Mortgage Rates Decline, But So Do Home Sales

WASHINGTON–Mortgage rates fell further, but it hasn’t been enough to spark an increase in home sales.

According to Freddie Mac:

  • 30-year fixed-rate mortgage (FRM) averaged 3.42% with an average 0.5 point for the week ending September 29, 2016, down from one week earlier when it averaged 3.48%. A year ago at this time, the 30-year FRM averaged 3.85%.
  • 15-year FRM this week averaged 2.72% with an average 0.5 point, down from last week when it averaged 2.76%. A year ago at this time, the 15-year FRM averaged 3.07%.
  • 5-year Treasury-indexed hybrid adjustable-rate mortgage (ARM) averaged 2.81% this week with an average 0.4 point, up from last week when it averaged 2.80%. A year ago, the 5-year ARM averaged 2.91%.
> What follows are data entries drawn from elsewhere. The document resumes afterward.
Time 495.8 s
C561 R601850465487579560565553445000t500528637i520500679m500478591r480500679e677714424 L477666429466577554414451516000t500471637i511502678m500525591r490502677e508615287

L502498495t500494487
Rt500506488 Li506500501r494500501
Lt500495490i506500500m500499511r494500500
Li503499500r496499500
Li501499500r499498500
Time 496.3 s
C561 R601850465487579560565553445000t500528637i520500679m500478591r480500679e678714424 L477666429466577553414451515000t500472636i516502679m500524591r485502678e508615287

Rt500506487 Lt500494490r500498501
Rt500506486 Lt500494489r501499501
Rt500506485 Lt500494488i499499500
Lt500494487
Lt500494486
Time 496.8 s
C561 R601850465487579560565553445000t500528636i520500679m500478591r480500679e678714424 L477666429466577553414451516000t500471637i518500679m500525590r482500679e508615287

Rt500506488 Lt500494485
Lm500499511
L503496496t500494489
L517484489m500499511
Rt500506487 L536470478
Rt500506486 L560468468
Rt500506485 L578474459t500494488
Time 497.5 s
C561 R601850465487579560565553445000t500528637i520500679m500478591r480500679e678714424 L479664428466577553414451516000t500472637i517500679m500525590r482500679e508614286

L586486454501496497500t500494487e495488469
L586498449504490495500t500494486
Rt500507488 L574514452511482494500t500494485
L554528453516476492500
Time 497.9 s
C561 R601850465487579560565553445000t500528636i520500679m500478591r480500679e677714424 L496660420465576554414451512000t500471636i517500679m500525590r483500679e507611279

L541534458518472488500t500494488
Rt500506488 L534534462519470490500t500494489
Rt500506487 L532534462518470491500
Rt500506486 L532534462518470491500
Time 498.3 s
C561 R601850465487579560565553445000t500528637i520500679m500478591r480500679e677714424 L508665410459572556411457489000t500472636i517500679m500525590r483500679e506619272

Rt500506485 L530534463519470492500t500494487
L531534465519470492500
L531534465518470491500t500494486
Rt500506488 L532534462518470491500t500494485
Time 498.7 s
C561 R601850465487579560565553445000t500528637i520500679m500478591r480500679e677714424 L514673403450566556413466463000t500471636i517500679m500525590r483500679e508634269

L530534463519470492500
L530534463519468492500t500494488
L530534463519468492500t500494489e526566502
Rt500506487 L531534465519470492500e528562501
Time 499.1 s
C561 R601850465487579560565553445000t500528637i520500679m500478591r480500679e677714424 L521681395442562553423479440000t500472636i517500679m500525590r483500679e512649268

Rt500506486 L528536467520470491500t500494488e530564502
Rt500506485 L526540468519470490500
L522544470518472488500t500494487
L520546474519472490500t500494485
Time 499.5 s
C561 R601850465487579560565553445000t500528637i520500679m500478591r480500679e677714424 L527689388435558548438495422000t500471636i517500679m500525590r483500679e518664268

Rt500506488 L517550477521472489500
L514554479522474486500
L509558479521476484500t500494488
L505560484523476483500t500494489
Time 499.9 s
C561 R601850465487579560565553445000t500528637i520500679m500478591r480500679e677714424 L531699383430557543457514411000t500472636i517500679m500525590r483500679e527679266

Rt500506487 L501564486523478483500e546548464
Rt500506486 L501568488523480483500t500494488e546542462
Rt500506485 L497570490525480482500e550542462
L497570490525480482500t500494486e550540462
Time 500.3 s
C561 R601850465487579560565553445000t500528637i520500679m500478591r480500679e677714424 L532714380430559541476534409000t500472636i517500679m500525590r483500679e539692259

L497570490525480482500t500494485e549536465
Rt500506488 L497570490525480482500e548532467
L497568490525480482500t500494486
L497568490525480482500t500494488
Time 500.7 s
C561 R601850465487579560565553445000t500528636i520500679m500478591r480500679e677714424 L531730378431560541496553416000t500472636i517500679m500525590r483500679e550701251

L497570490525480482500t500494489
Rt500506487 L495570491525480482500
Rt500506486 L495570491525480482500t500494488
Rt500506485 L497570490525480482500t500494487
Meanwhile, the National Association of Realtors reported that pending home sales resumed their downward trend in August, declining by 2.4%.  It was the third time in four months that pending sales have failed to exceed the previous month's numbers.

The NAR reported its Pending Home Sales Index (PHSI), a forward-looking indicator based on home purchase contracts signed, was 108.5 in August compared to 111.2 in July and at the lowest level since a reading of 105.4 in January 2016.  August's pending sales were also slightly (0.2%) lower than in August 2015.